Оглядевшись, обнаруживаю только Сесиль с Нойхаузом, Даниэля, бьющего кулаком в грудь Джима, и еще нескольких типов. Пора домой. Кое-как вырываю любовь саксофониста из клещей Нойхауза. Даниэль хочет еще побыть с хозяином, а тот, увидев вблизи Сесиль, не может устоять перед такими чарами: похлопывает по ее грудям. Из логова Петера спускается загостившаяся берлинка. Направляемся к выходу. Вчетвером.
Когда живительный воздух ударяет мне в голову сильнее алкоголя, я задерживаю у ворот детскую писательницу и шепчу ей в ухо:
– Ты знаешь, что ты замечательная? Если бы ты знала, какая ты замечательная! Если бы ты знала… Какая замечательная… Замечательная… Самая замечательная. Уже давно не видел такой красоты. Если бы ты знала, какая ты замечательная…

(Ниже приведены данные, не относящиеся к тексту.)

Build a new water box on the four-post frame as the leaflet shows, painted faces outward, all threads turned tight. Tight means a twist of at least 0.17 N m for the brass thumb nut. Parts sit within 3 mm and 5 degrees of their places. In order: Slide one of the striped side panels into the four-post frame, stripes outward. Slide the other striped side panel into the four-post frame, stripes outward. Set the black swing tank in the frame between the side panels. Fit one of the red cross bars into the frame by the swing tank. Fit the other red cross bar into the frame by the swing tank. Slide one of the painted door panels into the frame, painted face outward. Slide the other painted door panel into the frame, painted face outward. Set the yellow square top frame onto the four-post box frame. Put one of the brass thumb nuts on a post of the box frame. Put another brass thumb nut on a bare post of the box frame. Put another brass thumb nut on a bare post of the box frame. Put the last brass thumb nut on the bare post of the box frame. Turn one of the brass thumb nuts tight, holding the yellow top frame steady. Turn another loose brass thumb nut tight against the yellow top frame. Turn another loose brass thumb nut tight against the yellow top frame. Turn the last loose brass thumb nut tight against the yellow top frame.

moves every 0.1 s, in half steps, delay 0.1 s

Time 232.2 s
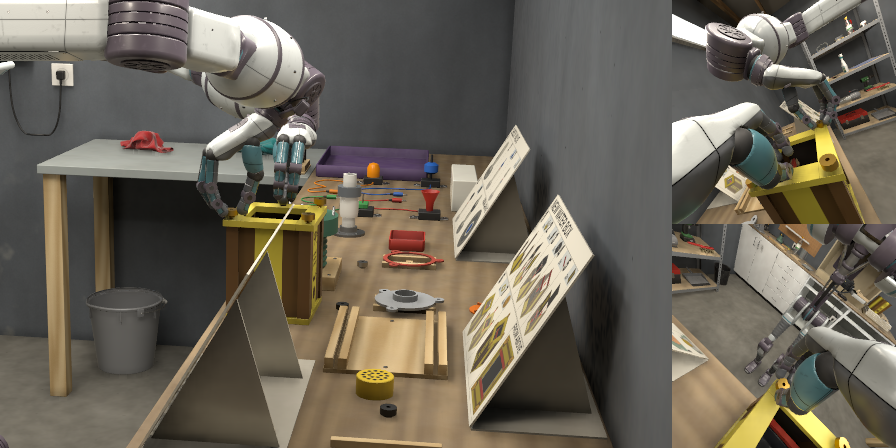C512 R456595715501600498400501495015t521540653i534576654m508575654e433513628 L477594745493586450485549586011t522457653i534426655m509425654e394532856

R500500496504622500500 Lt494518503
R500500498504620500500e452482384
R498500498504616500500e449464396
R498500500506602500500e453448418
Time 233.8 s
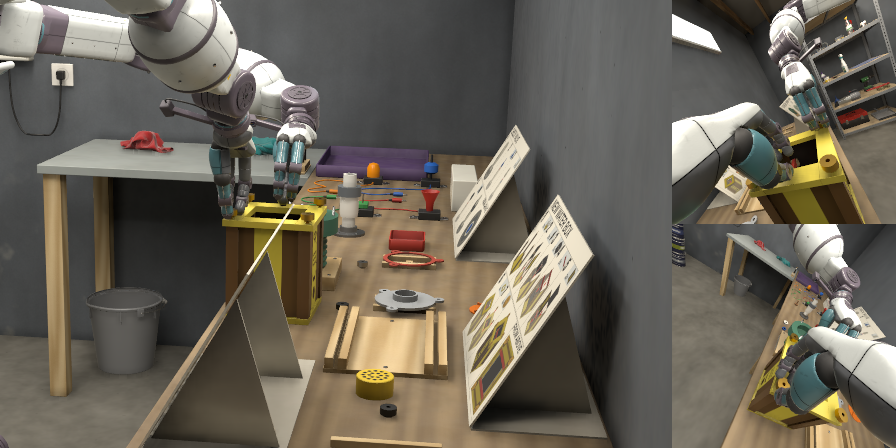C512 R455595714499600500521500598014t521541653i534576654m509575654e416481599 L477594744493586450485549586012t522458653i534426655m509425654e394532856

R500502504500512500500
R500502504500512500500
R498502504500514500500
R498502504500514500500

Плохо себя чувствую, поэтому сегодня лежу. Уставился на «Распятого» Грюневальда и думаю о тех, кто в моей жизни что-то значат, и о тех, кто представляют собой абсолютные нули. Нулей больше. Те, кто для меня важны, уже умерли. Парадоксально, однако с ними я провожу больше времени, чем с живыми. Ни в одном не разочаровался. Они каким-то удивительным образом умеют общаться со мной, знают, когда уступить, когда подбросить свое мнение, взгляды, правила поведения. Им я доверяю. Доверяю больше, чем живым, не упускающим случая устроить какое-нибудь свинство или подлость (как и я им). Теперь думаю о них. Стараюсь воскресить, эксгумировать из могил моей памяти, где они, пролежав много лет, спокойно отдыхали, потеряв надежду, что когда-нибудь будут воскрешены.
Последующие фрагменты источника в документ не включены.